Court Opinion

ID: 9719744
Source: CourtListenerOpinion
Date Created: 2023-08-26 08:02:16.033177+00
Date Added: 2024-06-11T12:46:49.926298
License: Public Domain

Arterburn, C. J.
— *This is an appeal from a conviction of the crime of assault and battery with intent to commit voluntary manslaughter. The appellant states that the “sole proposition in this appeal is that the evidence in this cause, without conflict or *413material facts, is not sufficient to establish appellant’s guilt of the crime of which he was convicted beyond a reasonable doubt, but that it was necessary for the trial court to pile inference upon inference and presumption upon presumption----”
The facts briefly are that the appellant, while attending a wedding party, became engaged in a dispute of minor proportions with another wedding guest; that the appellant left the premises following the dispute and went to his home where he picked up a deadly weapon, a shotgun, and he then drove back to the scene of the wedding party and from his moving car as he passed the front door, fired both barrels of the loaded shotgun at the house in which he knew persons to be, including the man with whom he had had the argument. At the moment the shots were fired, George Condes (not the person with whom he had quarreled) was leaving the party from the front door onto a well-lighted porch and was struck and wounded by the blasts from both barrels of the shotgun.

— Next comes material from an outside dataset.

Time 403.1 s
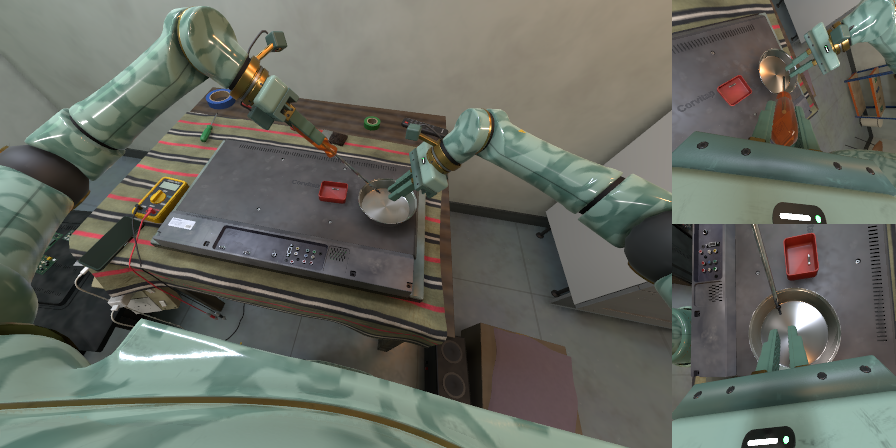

The evidence shows that there were two large fir trees about as high as the house on each side of the front walk, and it is claimed this prevented the appellant from seeing the front door and George Condes. This is a question of fact to be determined from testimony and from photographs introduced from which the judge might have drawn a contrary conclusion considering the speed of the car and other surrounding circumstances. Appellant admitted that he was resentful and that he fired the shots because he was angry and wanted to scare persons at the party. The appellant insists that he had •no criminal intent sufficient to constitute that necessary in voluntary manslaughter. The controlling factor here is the existence of “sudden heat” as distin*414guished from premeditated malice, which is a necessary element in a murder conviction.

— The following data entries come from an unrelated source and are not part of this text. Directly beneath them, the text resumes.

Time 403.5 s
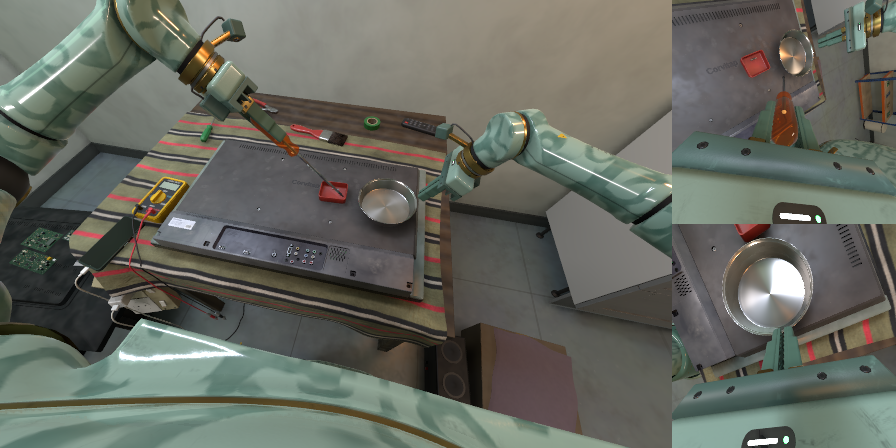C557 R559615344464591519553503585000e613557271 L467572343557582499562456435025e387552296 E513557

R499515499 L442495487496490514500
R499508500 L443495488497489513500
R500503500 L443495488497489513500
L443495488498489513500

In Walker v. State (1856), 8 Ind. 290, 292, this court stated:
“If from the battery committed by the defendant, death had ensued, the evidence in the record would, no doubt, be sufficient to have sustained a prosecution against him for the murder of Anderson. The intent to commit such felony would have been inferred from his act of shooting into the crowd; because every man is supposed to intend the necessary consequences of his own acts. But here, death has not ensued; still, however, the act of shooting produces the same evidence of an intent to murder, as though death had ensued. The defendant having committed a battery on Anderson, with a weapon likely to cause death, the jury were, in our opinion, fully authorized, in view of all the evidence, to find the intent as charged in the indictment----” To the same effect see: Kunkle v. The State (1869), 32 Ind. 220; Petillo v. State (1950), 228 Ind. 97, 89 N. E. 2d 623; Voght v. The State (1896), 145 Ind. 12, 43 N. E. 1049.

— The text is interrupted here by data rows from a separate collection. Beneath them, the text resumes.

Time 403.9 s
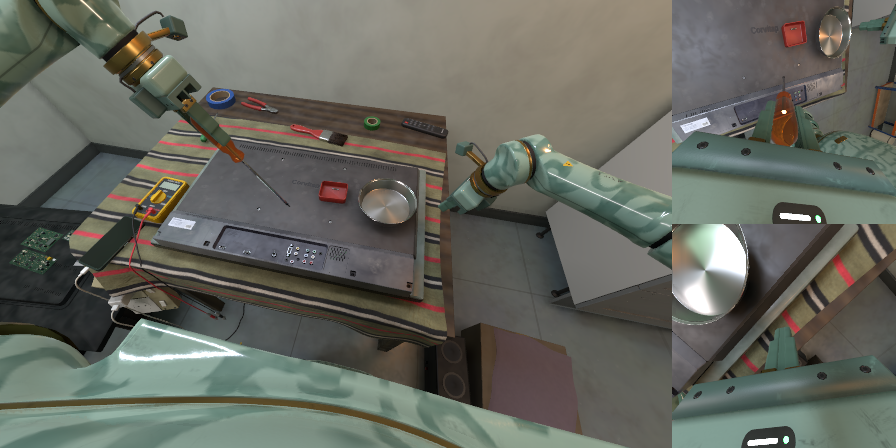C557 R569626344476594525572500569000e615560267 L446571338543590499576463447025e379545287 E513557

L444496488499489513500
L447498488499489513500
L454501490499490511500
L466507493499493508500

This court will not examine the record to determine whether or not the evidence sustains defendant’s construction of the evidence in favor of his innocence. It will only consider whether or not the evidence is sufficient for the jury or court to form a basis for its finding of guilty. The citation of Thacker v. Commonwealth (1922), 134 Va. 767, 114 S. E. 504 to the effect that “the law does not presume, because an assault was made with a weapon likely to produce death, that it was an assault with the intent to murder” is not the law as established in Indiana. In this case the evidence is uncontradicted that the appellant was angry and resentful; that he used a deadly weapon and that he fired it at a point where one might reasonably anticipate persons to *415be gathered. The court had the right logically and reasonably to draw the inference that he intended the probable consequences of his act to injure someone and that it was done in “sudden heat.” Madison v. State (1955), 234 Ind. 517, 130 N. E. 2d 35.
The appellant finally contends that the court, in making its finding and sentence, took into consideration the pre-commitment investigation and report. Although the record shows that the report was filed prior to the finding by the court that the defendant was guilty and prior to sentence, the record does not show that the appellant made any objection thereto, but stood by silently. Error cannot be claimed on appeal if no objection is made thereto at the proper time in the trial court and no specification with respect thereto is made in the motion for a new trial. 8 I. L. E., Criminal Law, §373, p. 424.
The judgment of the trial court is affirmed.
Landis and Achor, JJ., concur.
Jackson, J., dissents with opinion in which Bobbitt, J., concurs.

This case was reassigned at a conference of this court on June 26, 1962, and the writer of this opinion received it for the first time on that date.